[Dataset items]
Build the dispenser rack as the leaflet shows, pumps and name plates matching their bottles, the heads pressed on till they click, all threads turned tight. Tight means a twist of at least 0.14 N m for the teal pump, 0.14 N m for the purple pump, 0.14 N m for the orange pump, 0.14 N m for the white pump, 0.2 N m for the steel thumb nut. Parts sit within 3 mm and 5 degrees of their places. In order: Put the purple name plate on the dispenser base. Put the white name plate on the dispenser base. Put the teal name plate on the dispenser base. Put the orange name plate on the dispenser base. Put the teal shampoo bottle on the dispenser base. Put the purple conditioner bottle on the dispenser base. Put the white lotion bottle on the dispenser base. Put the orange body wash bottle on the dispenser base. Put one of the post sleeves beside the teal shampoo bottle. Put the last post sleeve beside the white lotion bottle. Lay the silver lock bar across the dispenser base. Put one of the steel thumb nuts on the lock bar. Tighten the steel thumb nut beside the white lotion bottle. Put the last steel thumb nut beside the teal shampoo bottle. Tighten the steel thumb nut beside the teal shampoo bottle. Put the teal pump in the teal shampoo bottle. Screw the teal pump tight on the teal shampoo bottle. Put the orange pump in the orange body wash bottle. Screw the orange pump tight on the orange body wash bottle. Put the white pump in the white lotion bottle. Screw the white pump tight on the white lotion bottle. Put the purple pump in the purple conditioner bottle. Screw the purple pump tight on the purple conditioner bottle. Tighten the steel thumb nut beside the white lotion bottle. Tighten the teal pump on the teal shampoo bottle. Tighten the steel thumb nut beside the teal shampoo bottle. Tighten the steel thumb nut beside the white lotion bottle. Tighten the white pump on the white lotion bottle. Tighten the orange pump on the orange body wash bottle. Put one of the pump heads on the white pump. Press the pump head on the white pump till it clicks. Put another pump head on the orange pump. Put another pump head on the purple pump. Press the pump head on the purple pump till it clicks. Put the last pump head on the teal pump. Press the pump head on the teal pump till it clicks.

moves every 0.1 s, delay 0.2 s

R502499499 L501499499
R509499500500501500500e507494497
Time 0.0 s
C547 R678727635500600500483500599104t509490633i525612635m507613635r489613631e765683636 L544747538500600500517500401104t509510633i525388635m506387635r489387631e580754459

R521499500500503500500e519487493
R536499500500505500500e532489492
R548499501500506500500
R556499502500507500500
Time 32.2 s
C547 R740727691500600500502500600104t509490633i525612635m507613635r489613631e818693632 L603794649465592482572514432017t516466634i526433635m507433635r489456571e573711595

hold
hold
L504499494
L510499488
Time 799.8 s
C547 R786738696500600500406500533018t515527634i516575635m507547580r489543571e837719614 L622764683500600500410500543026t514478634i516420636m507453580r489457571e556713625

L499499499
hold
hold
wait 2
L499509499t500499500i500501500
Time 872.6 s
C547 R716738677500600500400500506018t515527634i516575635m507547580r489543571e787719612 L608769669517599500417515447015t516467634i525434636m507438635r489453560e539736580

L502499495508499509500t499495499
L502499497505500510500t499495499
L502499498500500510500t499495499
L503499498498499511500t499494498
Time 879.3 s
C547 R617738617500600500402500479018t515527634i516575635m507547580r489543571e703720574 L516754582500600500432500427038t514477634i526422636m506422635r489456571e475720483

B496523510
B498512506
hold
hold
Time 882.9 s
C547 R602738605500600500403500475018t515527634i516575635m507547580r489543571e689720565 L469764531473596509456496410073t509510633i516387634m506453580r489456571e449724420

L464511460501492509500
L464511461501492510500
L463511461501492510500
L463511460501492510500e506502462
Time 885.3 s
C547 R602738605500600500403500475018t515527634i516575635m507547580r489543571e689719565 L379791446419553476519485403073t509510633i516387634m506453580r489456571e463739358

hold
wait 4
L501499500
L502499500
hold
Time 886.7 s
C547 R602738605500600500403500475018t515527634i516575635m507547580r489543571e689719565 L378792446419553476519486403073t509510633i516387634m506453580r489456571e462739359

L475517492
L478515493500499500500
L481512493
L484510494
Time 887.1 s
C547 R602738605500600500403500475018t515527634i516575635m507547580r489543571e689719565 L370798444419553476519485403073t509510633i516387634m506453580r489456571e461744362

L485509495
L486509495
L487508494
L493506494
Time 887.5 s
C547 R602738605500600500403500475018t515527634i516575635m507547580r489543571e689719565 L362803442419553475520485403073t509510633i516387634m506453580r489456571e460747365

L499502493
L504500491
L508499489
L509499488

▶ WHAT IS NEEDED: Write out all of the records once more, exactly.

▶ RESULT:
Build the dispenser rack as the leaflet shows, pumps and name plates matching their bottles, the heads pressed on till they click, all threads turned tight. Tight means a twist of at least 0.14 N m for the teal pump, 0.14 N m for the purple pump, 0.14 N m for the orange pump, 0.14 N m for the white pump, 0.2 N m for the steel thumb nut. Parts sit within 3 mm and 5 degrees of their places. In order: Put the purple name plate on the dispenser base. Put the white name plate on the dispenser base. Put the teal name plate on the dispenser base. Put the orange name plate on the dispenser base. Put the teal shampoo bottle on the dispenser base. Put the purple conditioner bottle on the dispenser base. Put the white lotion bottle on the dispenser base. Put the orange body wash bottle on the dispenser base. Put one of the post sleeves beside the teal shampoo bottle. Put the last post sleeve beside the white lotion bottle. Lay the silver lock bar across the dispenser base. Put one of the steel thumb nuts on the lock bar. Tighten the steel thumb nut beside the white lotion bottle. Put the last steel thumb nut beside the teal shampoo bottle. Tighten the steel thumb nut beside the teal shampoo bottle. Put the teal pump in the teal shampoo bottle. Screw the teal pump tight on the teal shampoo bottle. Put the orange pump in the orange body wash bottle. Screw the orange pump tight on the orange body wash bottle. Put the white pump in the white lotion bottle. Screw the white pump tight on the white lotion bottle. Put the purple pump in the purple conditioner bottle. Screw the purple pump tight on the purple conditioner bottle. Tighten the steel thumb nut beside the white lotion bottle. Tighten the teal pump on the teal shampoo bottle. Tighten the steel thumb nut beside the teal shampoo bottle. Tighten the steel thumb nut beside the white lotion bottle. Tighten the white pump on the white lotion bottle. Tighten the orange pump on the orange body wash bottle. Put one of the pump heads on the white pump. Press the pump head on the white pump till it clicks. Put another pump head on the orange pump. Put another pump head on the purple pump. Press the pump head on the purple pump till it clicks. Put the last pump head on the teal pump. Press the pump head on the teal pump till it clicks.

moves every 0.1 s, delay 0.2 s

R502499499 L501499499
R509499500500501500500e507494497
Time 0.0 s
C547 R678727635500600500483500599104t509490633i525612635m507613635r489613631e765683636 L544747538500600500517500401104t509510633i525388635m506387635r489387631e580754459

R521499500500503500500e519487493
R536499500500505500500e532489492
R548499501500506500500
R556499502500507500500
Time 32.2 s
C547 R740727691500600500502500600104t509490633i525612635m507613635r489613631e818693632 L603794649465592482572514432017t516466634i526433635m507433635r489456571e573711595

hold
hold
L504499494
L510499488
Time 799.8 s
C547 R786738696500600500406500533018t515527634i516575635m507547580r489543571e837719614 L622764683500600500410500543026t514478634i516420636m507453580r489457571e556713625

L499499499
hold
hold
wait 2
L499509499t500499500i500501500
Time 872.6 s
C547 R716738677500600500400500506018t515527634i516575635m507547580r489543571e787719612 L608769669517599500417515447015t516467634i525434636m507438635r489453560e539736580

L502499495508499509500t499495499
L502499497505500510500t499495499
L502499498500500510500t499495499
L503499498498499511500t499494498
Time 879.3 s
C547 R617738617500600500402500479018t515527634i516575635m507547580r489543571e703720574 L516754582500600500432500427038t514477634i526422636m506422635r489456571e475720483

B496523510
B498512506
hold
hold
Time 882.9 s
C547 R602738605500600500403500475018t515527634i516575635m507547580r489543571e689720565 L469764531473596509456496410073t509510633i516387634m506453580r489456571e449724420

L464511460501492509500
L464511461501492510500
L463511461501492510500
L463511460501492510500e506502462
Time 885.3 s
C547 R602738605500600500403500475018t515527634i516575635m507547580r489543571e689719565 L379791446419553476519485403073t509510633i516387634m506453580r489456571e463739358

hold
wait 4
L501499500
L502499500
hold
Time 886.7 s
C547 R602738605500600500403500475018t515527634i516575635m507547580r489543571e689719565 L378792446419553476519486403073t509510633i516387634m506453580r489456571e462739359

L475517492
L478515493500499500500
L481512493
L484510494
Time 887.1 s
C547 R602738605500600500403500475018t515527634i516575635m507547580r489543571e689719565 L370798444419553476519485403073t509510633i516387634m506453580r489456571e461744362

L485509495
L486509495
L487508494
L493506494
Time 887.5 s
C547 R602738605500600500403500475018t515527634i516575635m507547580r489543571e689719565 L362803442419553475520485403073t509510633i516387634m506453580r489456571e460747365

L499502493
L504500491
L508499489
L509499488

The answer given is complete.